Clemons was named Argos GM on Tuesday. He replaces Jim Popp, who's in the final year of his contract and will remain as a consultant until season's end.
The move comes just three days after Toronto's embarrassing 55-8 road loss to the B.C. Lions. That not only dropped the Argos' record to a CFL-worst 2-12 but eliminated them from playoff contention for a second straight season.
It's also the second year in a row Toronto has made a major change to its football operations. Head coach Marc Trestman was fired hours after the Argos lost their regular-season finale in Ottawa last year to finish 4-14. The team won the Grey Cup in 2017.
Argos president Bill Manning enlisted Clemons' help last month as an adviser. Clemons has been the team's vice chair since 2009.
“It's difficult to be here having gone through a coaching change and now general manager change because I'm a big believer in consistency,” Manning said. “The goal was for Michael to help the team but at 2-12 and going into 2020, it was unacceptable not to be in the playoffs two years in a row.
“To me, I couldn't think of a better person to lead this franchise going forward with the winning pedigree that he has . . . than Pinball Clemons.”
Clemons twice turned down a front-office role this season before finally accepting Manning's offer.

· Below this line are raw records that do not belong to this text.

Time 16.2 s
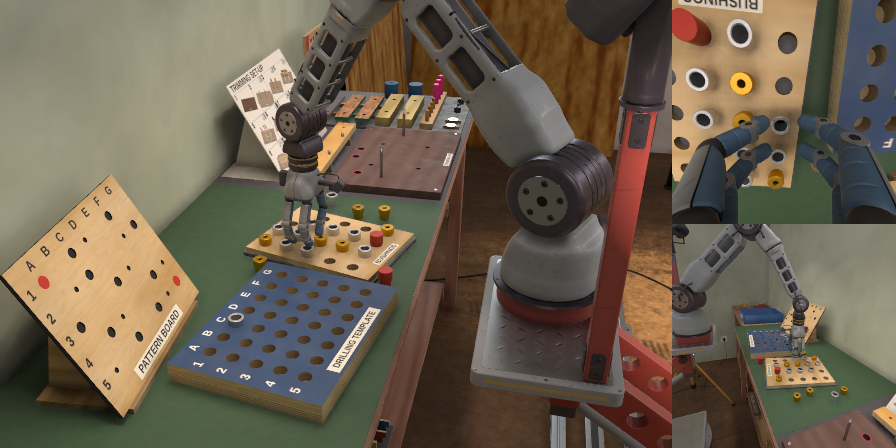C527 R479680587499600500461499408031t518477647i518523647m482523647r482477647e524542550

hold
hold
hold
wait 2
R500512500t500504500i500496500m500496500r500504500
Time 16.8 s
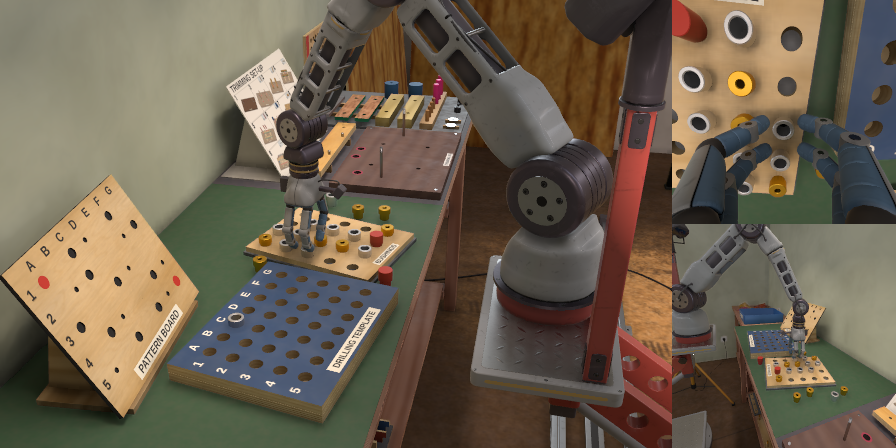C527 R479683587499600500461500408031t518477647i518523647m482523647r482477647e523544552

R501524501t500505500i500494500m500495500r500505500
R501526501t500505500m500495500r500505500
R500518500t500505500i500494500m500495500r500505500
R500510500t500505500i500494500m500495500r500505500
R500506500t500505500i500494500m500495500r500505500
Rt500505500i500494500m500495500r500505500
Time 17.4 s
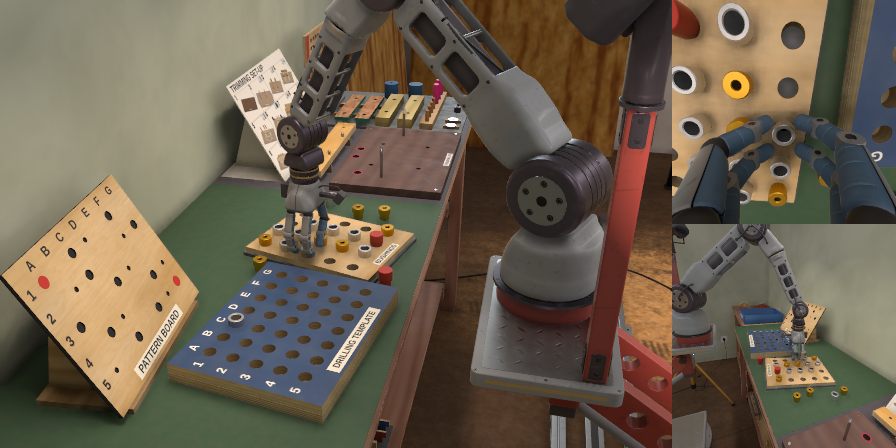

“I didn't need a job, I have a wonderful (charitable) foundation I love,” he said. “I make a living talking to people, I talk and they pay me.

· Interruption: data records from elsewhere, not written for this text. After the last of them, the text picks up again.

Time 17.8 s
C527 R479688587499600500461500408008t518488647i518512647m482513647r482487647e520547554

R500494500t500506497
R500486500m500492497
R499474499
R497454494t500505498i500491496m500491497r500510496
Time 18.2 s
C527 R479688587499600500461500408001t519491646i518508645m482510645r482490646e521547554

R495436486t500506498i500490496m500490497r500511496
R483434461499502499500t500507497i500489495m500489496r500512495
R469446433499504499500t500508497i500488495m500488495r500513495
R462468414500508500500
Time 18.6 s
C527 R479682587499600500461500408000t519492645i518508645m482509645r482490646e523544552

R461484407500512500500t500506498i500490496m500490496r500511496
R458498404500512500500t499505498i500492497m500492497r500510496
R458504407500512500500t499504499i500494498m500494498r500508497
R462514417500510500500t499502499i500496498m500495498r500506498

“When I was asked the first time, I said no, and then I said no again. Then I decided that this was bigger than me - most everything is bigger than me - and maybe I need to look a little bit further and see if I could make a contribution, if I could help.”
Clemons said one of the biggest changes Toronto must make is conceptual.
“Our goal here is to build bridges not fences,” he said. “We're looking to build a culture first.
“We're trying to really begin to understand who we are again. I'm an old guy now . . . this is my 31st season and so hopefully we can let guys know who we are and begin to build that brand again.”
And he repeatedly preached patience.
“We need to build a championship team and that doesn't happen overnight,” he said. “When I was first asked to be a coach, I was playing one week and the very next week I was the head coach of the team.
“A very difficult situation . . . and that whole process took about four years. Don't know exactly how it will go and I can't design that but that's part of the fun.”
John Murphy, who has been working with Toronto in a consulting capacity, is now the club's vice-president of player personnel and Clemons' right-hand man. Murphy has previous CFL front-office experience with the Calgary Stampeders and Saskatchewan Roughriders.
“I think this is going to be an incredible 1-2 punch because their strengths will actually amplify the franchise going forward,” Manning said. “But in terms of the leadership, this is going to be Michael's team.
“I know what winning franchises look like and we weren't looking like a winning franchise.(Clemons) has four Grey Cups (three as a player, one as a coach), John has two (with Calgary) and we need that leadership. In many ways, folks, 2020 starts today.”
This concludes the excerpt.